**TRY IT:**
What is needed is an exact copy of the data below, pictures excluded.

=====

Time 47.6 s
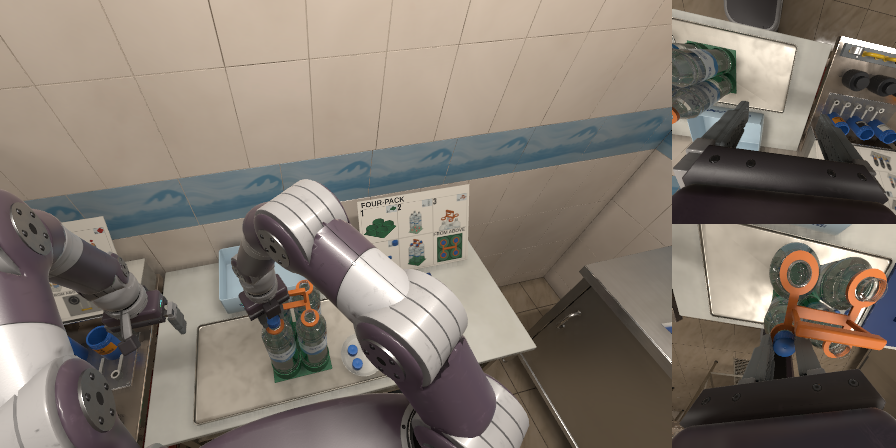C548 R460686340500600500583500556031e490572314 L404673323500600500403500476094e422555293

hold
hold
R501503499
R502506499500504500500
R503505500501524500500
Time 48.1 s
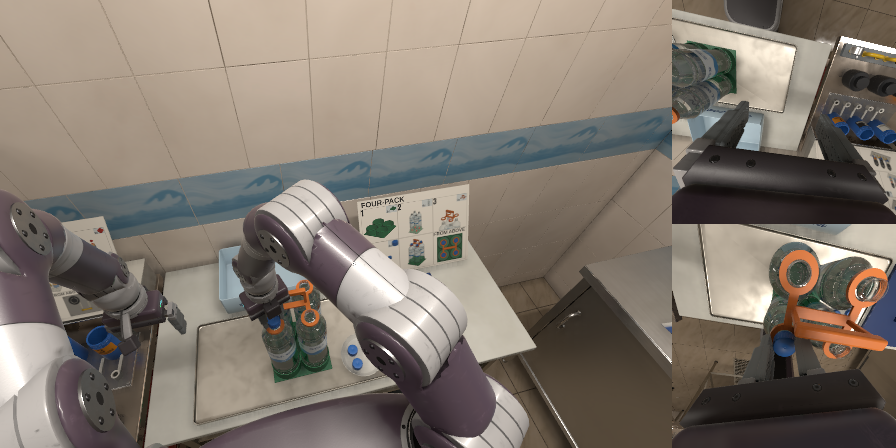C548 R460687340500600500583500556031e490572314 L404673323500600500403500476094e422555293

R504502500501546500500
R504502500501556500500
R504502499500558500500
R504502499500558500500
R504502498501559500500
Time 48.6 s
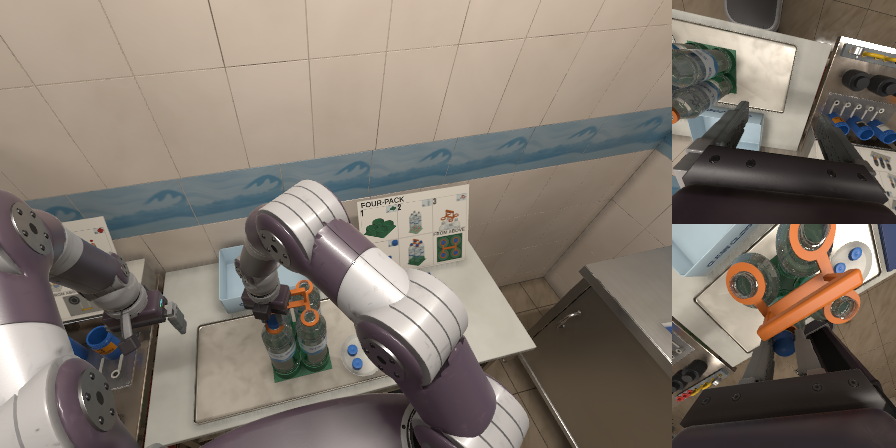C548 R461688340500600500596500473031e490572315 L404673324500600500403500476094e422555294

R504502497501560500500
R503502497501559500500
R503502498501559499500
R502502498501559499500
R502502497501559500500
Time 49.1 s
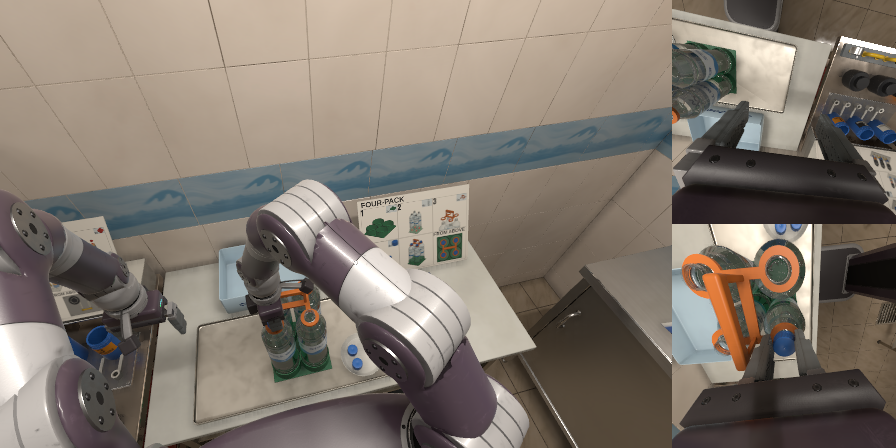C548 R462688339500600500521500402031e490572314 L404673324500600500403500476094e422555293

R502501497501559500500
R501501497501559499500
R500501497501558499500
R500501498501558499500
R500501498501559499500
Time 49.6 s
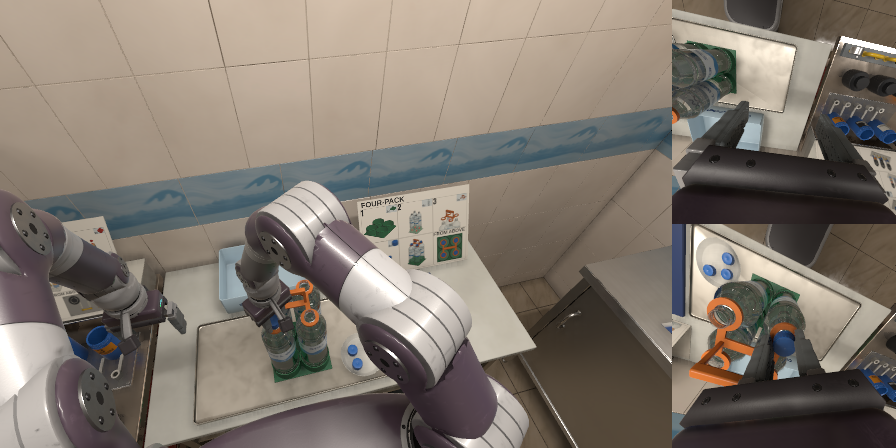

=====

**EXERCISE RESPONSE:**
Time 47.6 s
C548 R460686340500600500583500556031e490572314 L404673323500600500403500476094e422555293

hold
hold
R501503499
R502506499500504500500
R503505500501524500500
Time 48.1 s
C548 R460687340500600500583500556031e490572314 L404673323500600500403500476094e422555293

R504502500501546500500
R504502500501556500500
R504502499500558500500
R504502499500558500500
R504502498501559500500
Time 48.6 s
C548 R461688340500600500596500473031e490572315 L404673324500600500403500476094e422555294

R504502497501560500500
R503502497501559500500
R503502498501559499500
R502502498501559499500
R502502497501559500500
Time 49.1 s
C548 R462688339500600500521500402031e490572314 L404673324500600500403500476094e422555293

R502501497501559500500
R501501497501559499500
R500501497501558499500
R500501498501558499500
R500501498501559499500
Time 49.6 s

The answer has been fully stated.